Vanier realizes that others often look upon the community at l'Arche as "completely mad." And yet, he comments, whether we realize it or not, we all have chosen between "two ways of being crazy": the foolishness of the Gospel or the insanity of the world's values. Vanier's experience convinces him that it is almost impossible to resist the world's insanity, the "seductions of riches or of power and all the superficial pleasures that are offered to distract us, if we do not share in a community of forgiveness and celebration, centered on the poor" (pp. 174-75).
"The race to climb the ladder of success, of power, and of possession" is the particular disease which Vanier finds in our civilization. This is also the disease which encourages us to live in isolation and competition with others. Should we not rather, Vanier asks, "reverse the race and rather encourage people to descend the ladder in order to meet those who are poorest and create relationship with them?" But who would have the needed authority and credibility to "reverse the course of history" in this way? (p. 174).

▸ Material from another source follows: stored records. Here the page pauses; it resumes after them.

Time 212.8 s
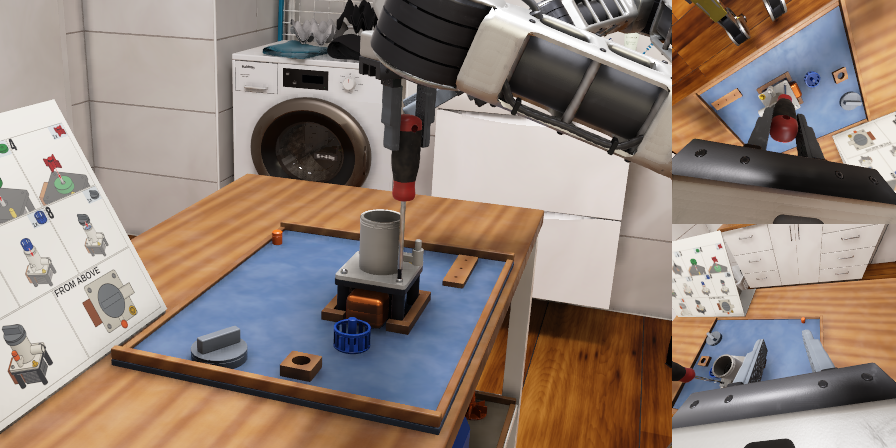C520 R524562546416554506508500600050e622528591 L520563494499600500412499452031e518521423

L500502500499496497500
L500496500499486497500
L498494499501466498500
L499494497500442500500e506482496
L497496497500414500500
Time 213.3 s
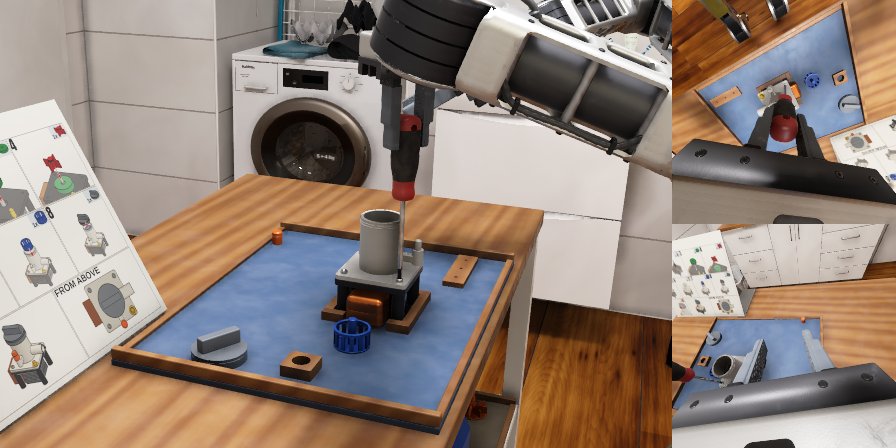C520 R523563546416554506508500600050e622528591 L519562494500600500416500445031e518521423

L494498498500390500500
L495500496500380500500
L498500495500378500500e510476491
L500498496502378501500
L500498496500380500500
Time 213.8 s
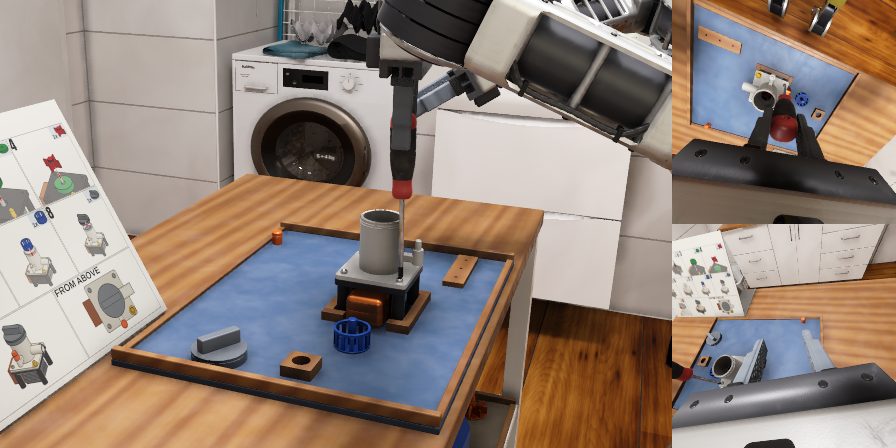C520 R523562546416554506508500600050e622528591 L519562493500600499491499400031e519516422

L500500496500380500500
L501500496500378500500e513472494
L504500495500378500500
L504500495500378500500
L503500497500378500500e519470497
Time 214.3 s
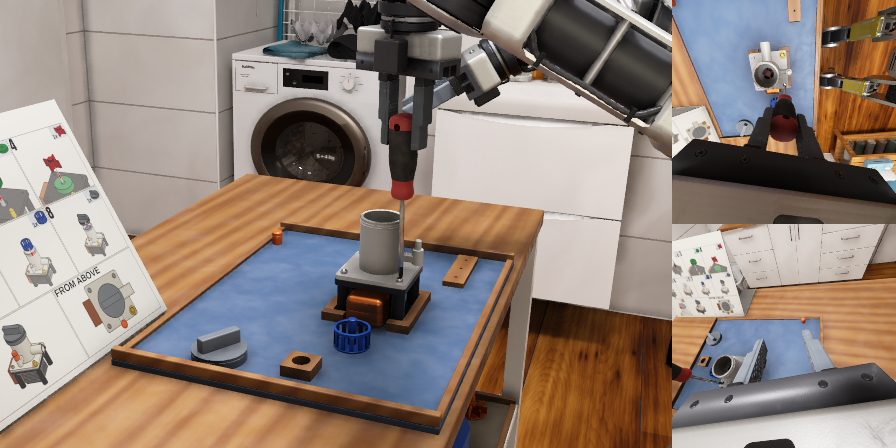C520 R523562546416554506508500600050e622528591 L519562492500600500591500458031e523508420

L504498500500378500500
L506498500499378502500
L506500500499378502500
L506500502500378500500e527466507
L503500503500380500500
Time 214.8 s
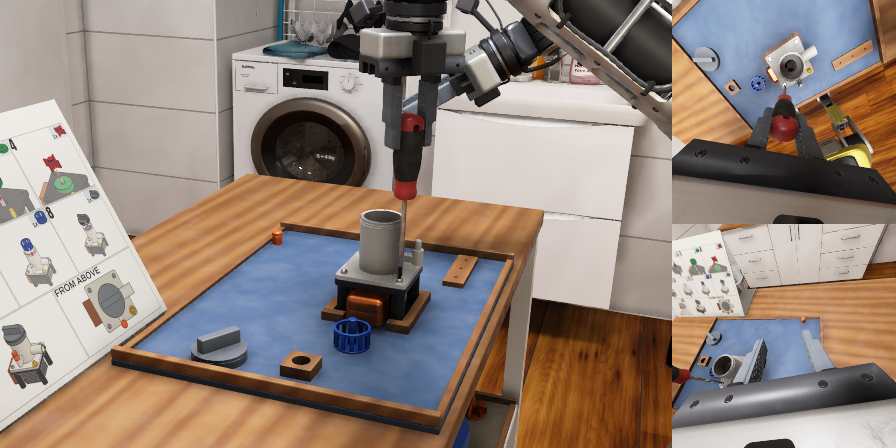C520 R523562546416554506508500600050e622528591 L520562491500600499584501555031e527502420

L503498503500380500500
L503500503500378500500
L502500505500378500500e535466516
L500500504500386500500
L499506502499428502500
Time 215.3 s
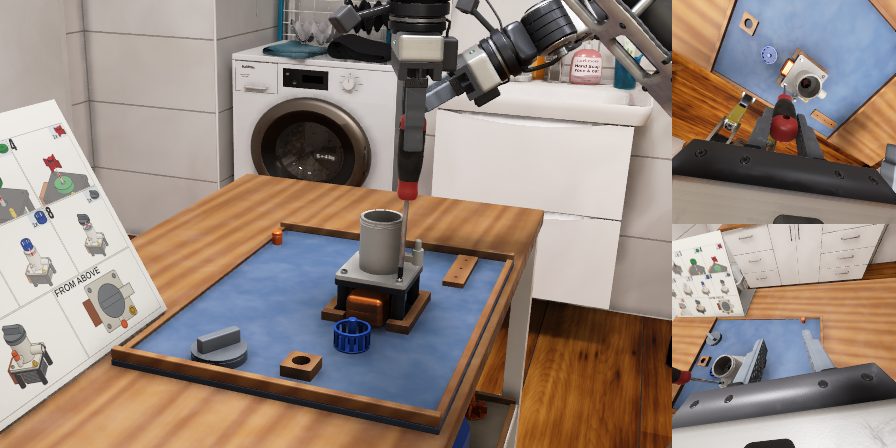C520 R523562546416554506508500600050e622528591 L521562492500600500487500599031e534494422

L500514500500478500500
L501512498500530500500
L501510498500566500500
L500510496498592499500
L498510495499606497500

Vanier finds the answer in the poor we ourselves are: "Is it not up to each one of us?" Befriending our own weakness will free us to draw close to others' wounds. "Then, all together, with the most poor at the heart of [the] community, we will celebrate our covenant" (p. 174). Deeper than the anguish and the fear, far deeper than the walls we have built around our wounds, Jesus is hidden in our hearts' poverty. When we begin truly to believe this, "we discover that we are loved with an eternal love... [and] all becomes possible" (p. 114). It is then that we being to know the full power of the mystery we celebrate this season, the good news in person, whom only the poor can receive: "Jesus, gentle healer of hearts and saviour of our brokenness" (p. 173).
NOTES
- Jean Vanier, Man and Woman He Made Them (Mahwah, NY: Paulist Press, 1985). Further page references will be included in parenthesis within the text. For an excellent study of Vanier, see also Michael Downey, A Blessed Weakness: The Spirit of Jean Vanier and l'Arche (Harper and Row, NY: 1986).
- Letters of St. Therese of Lisieux, trans. John Clarke, O.C.D. vol. 2 (Washington, DC: Institute of Carmelite Studies, 1988), p. 1275.
- Ibid., p. 1133.
- Ibid., p. 1175.
- Missing note.
- Ibid., p. 1165.
- Ibid., p. 1171.
- Ibid., p. 1173.
- Summa Contra Gentiles IV, 54, 6, and Commentary on John 1, lect. 7.